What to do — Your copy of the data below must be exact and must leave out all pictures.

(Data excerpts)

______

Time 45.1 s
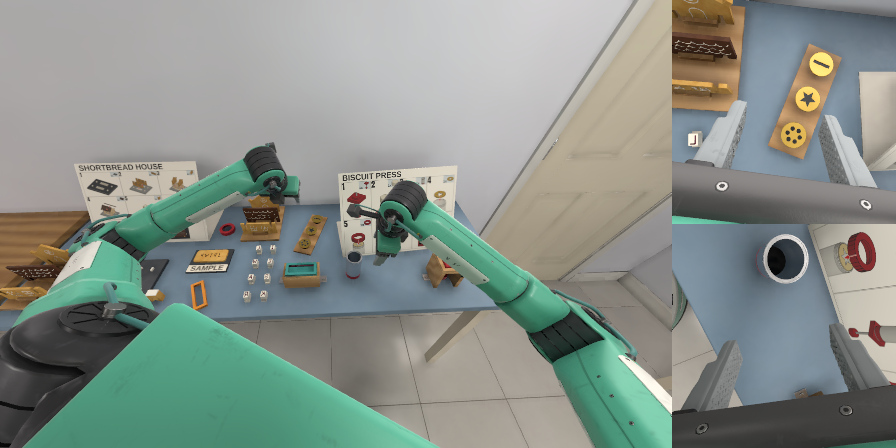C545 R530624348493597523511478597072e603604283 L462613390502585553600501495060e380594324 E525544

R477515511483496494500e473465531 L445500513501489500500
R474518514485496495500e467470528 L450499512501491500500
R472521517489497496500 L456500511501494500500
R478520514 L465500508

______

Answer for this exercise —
Time 45.1 s
C545 R530624348493597523511478597072e603604283 L462613390502585553600501495060e380594324 E525544

R477515511483496494500e473465531 L445500513501489500500
R474518514485496495500e467470528 L450499512501491500500
R472521517489497496500 L456500511501494500500
R478520514 L465500508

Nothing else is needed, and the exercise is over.